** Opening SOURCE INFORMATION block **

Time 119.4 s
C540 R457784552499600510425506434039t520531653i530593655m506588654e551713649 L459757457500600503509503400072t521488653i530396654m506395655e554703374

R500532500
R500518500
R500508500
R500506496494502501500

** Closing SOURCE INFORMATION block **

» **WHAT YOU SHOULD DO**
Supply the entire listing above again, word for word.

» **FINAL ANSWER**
Time 119.4 s
C540 R457784552499600510425506434039t520531653i530593655m506588654e551713649 L459757457500600503509503400072t521488653i530396654m506395655e554703374

R500532500
R500518500
R500508500
R500506496494502501500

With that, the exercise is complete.